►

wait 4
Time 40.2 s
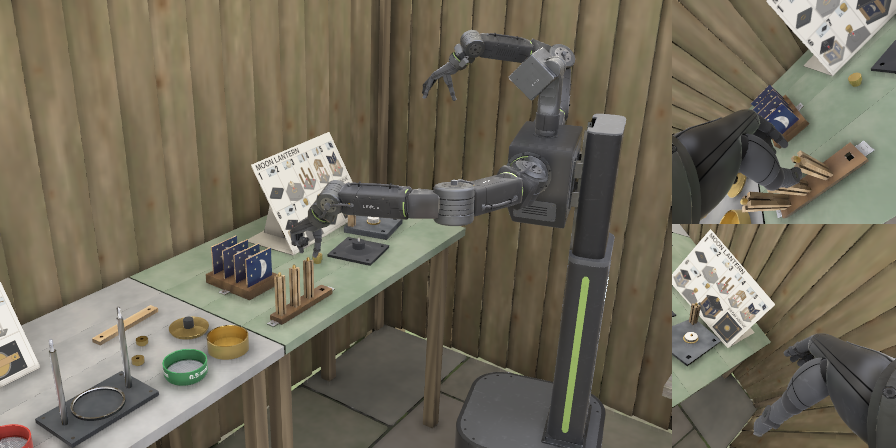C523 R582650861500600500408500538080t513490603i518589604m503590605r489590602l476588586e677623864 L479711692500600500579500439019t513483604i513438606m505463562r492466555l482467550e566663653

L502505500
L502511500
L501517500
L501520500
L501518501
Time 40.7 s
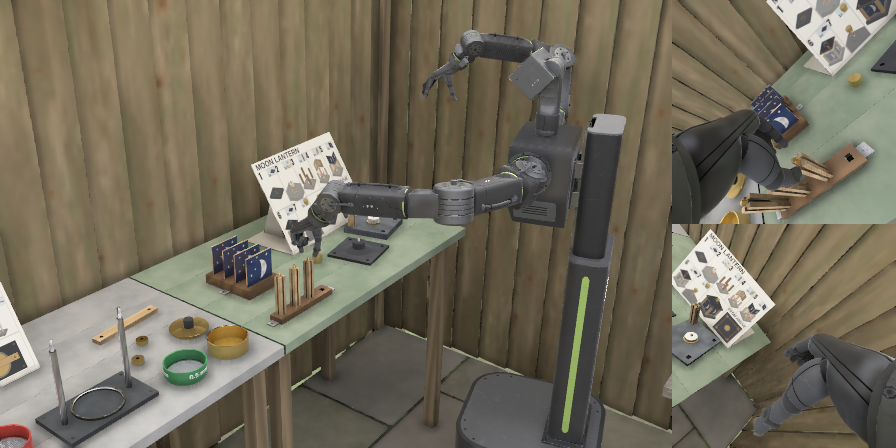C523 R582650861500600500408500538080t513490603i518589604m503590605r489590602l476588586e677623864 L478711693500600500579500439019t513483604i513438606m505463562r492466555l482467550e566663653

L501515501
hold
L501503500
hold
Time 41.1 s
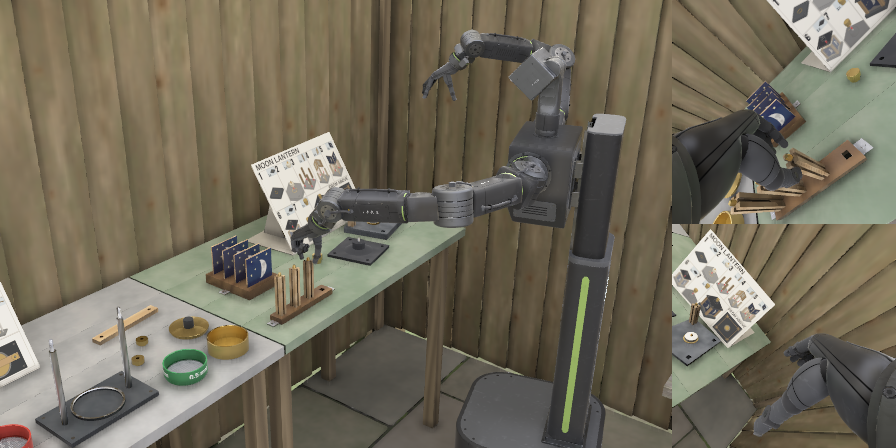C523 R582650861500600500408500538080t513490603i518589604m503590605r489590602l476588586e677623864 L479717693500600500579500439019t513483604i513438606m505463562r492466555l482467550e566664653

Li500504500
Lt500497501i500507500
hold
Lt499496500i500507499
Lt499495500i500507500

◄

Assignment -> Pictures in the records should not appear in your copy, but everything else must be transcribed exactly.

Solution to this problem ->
wait 4
Time 40.2 s
C523 R582650861500600500408500538080t513490603i518589604m503590605r489590602l476588586e677623864 L479711692500600500579500439019t513483604i513438606m505463562r492466555l482467550e566663653

L502505500
L502511500
L501517500
L501520500
L501518501
Time 40.7 s
C523 R582650861500600500408500538080t513490603i518589604m503590605r489590602l476588586e677623864 L478711693500600500579500439019t513483604i513438606m505463562r492466555l482467550e566663653

L501515501
hold
L501503500
hold
Time 41.1 s
C523 R582650861500600500408500538080t513490603i518589604m503590605r489590602l476588586e677623864 L479717693500600500579500439019t513483604i513438606m505463562r492466555l482467550e566664653

Li500504500
Lt500497501i500507500
hold
Lt499496500i500507499
Lt499495500i500507500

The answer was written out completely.